If you’ve followed me for a while, you know my all-time favorite book is Michael Ondaatje’s The English Patient. Anyone who truly loves this book (or the equally great—albeit different—film) has, at a minimum, become intrigued with one of the settings: the pre-WW2 Libyan Desert. I’m going to start a series of posts that will provide some background information to The English Patient (TEP). This is the first. Also, I should mention that while TEP is a work of fiction, it borrows (steals?) greatly from events and individuals who really existed. The explorers and cartographers of TEP traveled to the Libyan Desert in the early- and late-1930s in search of the “lost oasis” of Zerzura, a mythical city that curiously is said to have existed in one of the harshest stretches of the Libyan Desert.
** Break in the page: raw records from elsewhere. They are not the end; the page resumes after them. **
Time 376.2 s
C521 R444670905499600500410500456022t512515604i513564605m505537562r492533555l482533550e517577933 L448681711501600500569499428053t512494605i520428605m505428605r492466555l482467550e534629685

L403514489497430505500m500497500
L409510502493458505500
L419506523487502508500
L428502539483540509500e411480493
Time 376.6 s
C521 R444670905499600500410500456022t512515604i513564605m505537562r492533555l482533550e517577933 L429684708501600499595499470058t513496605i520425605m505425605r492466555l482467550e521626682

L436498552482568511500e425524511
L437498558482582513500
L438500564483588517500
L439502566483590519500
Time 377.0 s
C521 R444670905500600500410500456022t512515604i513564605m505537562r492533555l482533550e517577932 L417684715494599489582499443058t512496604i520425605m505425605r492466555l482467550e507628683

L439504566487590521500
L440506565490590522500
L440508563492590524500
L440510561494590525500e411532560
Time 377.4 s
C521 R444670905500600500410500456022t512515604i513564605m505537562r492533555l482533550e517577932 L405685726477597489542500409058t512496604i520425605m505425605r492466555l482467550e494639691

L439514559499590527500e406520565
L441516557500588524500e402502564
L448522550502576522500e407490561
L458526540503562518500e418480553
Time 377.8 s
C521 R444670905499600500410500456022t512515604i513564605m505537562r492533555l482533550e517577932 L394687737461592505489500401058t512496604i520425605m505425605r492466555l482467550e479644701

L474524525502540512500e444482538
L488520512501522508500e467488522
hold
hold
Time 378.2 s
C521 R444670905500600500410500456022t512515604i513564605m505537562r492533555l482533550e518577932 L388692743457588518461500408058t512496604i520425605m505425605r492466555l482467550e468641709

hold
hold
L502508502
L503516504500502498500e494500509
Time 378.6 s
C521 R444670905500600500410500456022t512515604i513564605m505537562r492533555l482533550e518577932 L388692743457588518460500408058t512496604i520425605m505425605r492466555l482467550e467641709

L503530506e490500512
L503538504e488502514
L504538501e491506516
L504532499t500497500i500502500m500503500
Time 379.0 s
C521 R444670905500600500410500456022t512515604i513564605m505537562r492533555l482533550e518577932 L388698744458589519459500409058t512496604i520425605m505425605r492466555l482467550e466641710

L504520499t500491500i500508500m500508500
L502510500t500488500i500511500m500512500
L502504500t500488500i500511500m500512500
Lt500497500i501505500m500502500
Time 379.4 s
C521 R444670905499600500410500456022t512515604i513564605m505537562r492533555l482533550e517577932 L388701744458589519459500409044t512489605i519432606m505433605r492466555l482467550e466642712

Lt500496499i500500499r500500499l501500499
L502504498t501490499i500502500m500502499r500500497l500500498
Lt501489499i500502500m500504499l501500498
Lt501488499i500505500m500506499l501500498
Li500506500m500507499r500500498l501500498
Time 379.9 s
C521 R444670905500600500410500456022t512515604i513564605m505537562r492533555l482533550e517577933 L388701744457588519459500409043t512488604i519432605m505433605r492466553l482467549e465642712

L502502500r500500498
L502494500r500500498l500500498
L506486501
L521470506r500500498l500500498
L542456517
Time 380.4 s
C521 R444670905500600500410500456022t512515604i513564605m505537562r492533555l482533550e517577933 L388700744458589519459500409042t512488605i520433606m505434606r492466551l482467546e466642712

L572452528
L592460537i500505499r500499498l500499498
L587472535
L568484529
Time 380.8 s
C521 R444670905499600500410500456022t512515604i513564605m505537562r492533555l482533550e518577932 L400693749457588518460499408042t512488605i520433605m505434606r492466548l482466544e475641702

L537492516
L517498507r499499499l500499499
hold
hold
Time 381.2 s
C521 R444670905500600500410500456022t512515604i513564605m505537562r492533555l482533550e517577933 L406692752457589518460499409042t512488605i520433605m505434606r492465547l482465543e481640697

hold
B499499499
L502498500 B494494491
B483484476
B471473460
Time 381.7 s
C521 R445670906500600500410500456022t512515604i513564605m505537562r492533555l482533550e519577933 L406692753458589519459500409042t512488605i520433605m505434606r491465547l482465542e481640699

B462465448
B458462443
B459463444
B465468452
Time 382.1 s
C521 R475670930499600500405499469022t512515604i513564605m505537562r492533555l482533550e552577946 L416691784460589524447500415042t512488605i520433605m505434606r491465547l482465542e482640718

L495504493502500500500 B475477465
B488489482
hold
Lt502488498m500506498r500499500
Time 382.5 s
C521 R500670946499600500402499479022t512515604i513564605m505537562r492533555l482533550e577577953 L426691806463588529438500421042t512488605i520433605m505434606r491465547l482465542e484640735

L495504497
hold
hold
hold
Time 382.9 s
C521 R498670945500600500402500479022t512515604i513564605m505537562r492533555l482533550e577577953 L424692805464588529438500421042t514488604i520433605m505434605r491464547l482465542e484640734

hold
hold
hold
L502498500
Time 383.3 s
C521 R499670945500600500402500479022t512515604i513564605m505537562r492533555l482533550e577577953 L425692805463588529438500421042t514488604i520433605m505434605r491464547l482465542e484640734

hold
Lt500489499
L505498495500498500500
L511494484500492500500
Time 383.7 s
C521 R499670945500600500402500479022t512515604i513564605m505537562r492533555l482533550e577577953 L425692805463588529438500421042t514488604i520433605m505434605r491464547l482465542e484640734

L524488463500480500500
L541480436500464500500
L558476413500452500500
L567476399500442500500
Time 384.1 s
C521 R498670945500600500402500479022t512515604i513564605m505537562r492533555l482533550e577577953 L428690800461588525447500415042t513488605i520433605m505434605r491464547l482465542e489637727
The discovery of an oasis here, in one of the last unexplored regions on earth, was a call to adventure with the promise of historical immortality for any fraternity of explorers who might find it, as with it they would breathe life and certainty into a people and culture that was rumored to have existed for centuries. More to come. Pictured: 1861 edition of Herodotus’ Histories; March 1933 and April 1939 editions of The Geographical Journal, published by the Royal Geographical Society, London.
“This was love: a string of coincidences that gathered significance and became miracles.”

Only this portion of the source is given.